Le slogan «l'Allemagne paiera» abusait, certes, toujours le Français moyen, mais il faisait sourire les gens avertis qui touchaient du doigt la réalité quotidienne allemande et jugeaient inopportune l'occupation de la Ruhr. Selon François Kernéis, le retard de l'Allemagne dans le paiement des dommages de guerre provenait plus de l'incapacité réelle d'un pays ruiné que de la mauvaise volonté de ses dirigeants. Il assistait, navré, à cette saignée qui ne pouvait que révolter tous les Allemands, patriotes ou non, et soutenait que l'humiliation supplémentaire que leur infligeait Poincaré ne ferait qu'exacerber leur désir de revanche et conduire les plus désespérés aux pires extrémités. Le mouvement spartakiste avait, certes, été décapité en 1919, mais de nouveaux trublions surgissaient chaque année, tel ce sous-officier autrichien dont lui avait parlé son père, un Alfred ou Adolf quelque chose, qui devait sans doute son succès plus à sa moustache ridicule qu'à la pauvreté de ses idées! Pourtant, s'il avait échoué dans sa tentative de coup d'État, quatre mois plus tôt, l'homme n'abdiquait pas et, à peine sorti de prison, venait de créer un parti ultranationaliste.

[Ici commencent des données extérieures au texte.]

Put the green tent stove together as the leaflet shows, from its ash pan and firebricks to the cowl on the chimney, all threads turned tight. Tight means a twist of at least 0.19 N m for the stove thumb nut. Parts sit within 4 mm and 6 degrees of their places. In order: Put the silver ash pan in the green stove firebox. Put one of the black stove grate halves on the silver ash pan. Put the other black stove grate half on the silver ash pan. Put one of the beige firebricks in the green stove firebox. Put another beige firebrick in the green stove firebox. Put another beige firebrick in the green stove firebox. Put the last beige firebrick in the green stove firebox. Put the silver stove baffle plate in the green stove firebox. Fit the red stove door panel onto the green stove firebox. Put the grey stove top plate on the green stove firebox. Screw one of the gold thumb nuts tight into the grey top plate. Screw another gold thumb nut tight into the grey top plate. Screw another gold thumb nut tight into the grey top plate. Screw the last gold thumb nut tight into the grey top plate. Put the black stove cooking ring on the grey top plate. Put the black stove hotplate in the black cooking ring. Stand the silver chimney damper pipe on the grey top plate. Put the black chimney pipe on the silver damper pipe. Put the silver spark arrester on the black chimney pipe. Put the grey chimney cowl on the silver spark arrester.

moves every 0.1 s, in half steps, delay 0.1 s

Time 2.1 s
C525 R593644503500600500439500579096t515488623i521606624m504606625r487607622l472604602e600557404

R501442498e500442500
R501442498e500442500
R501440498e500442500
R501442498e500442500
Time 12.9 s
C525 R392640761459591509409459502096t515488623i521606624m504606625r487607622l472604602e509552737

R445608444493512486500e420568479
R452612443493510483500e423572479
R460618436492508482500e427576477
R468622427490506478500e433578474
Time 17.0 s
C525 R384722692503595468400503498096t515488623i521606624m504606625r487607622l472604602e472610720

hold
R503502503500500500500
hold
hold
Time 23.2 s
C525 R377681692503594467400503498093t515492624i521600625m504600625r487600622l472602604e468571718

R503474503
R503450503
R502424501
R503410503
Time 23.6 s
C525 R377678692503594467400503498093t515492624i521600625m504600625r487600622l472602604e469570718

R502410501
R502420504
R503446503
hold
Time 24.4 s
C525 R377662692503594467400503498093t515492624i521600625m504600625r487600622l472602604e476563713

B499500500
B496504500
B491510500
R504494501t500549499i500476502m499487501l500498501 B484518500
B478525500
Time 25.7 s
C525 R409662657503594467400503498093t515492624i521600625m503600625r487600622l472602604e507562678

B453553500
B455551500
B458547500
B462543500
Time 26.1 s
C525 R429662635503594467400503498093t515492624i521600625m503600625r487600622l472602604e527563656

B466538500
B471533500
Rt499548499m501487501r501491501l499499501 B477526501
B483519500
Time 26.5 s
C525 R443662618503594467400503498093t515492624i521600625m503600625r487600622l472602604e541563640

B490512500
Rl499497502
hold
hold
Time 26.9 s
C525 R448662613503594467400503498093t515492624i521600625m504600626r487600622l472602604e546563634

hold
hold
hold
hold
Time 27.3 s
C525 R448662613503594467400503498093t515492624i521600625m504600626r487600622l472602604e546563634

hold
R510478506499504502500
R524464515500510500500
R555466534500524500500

François avait également averti Ursula que les autorités françaises voyaient d'un très mauvais œil son groupe chimique prendre une coloration de plus en plus germanique et lui avait soufflé qu'il serait opportun que ses prochains investissements se fassent sur la rive gauche du Rhin, en Alsace, par exemple. Karl tenait les mÊmes propos chaque fois qu'il voyait sa mère, et ne manquait pas de lui remettre en mémoire les promesses qu'elle lui avait faites pendant la guerre, tout comme il rappelait sans cesse à Félix, son père, ses origines françaises.
Ça y est, j'y suis! se dit soudain Gwen-Aël en sortant de sa rÊverie. C'est Briand! L'homme politique qui accompagne ma belle inconnue n'est autre qu'Aristide Briand! Pour une fois qu'il n'est pas ministre, il en profite pour voyager. D'ailleurs, il me semble bien que sa maîtresse possède une propriété près de Tréguier ou de Lannion... Bon sang! Ce vieillard ventripotent avec une pareille jeunesse! Quelle tristesse!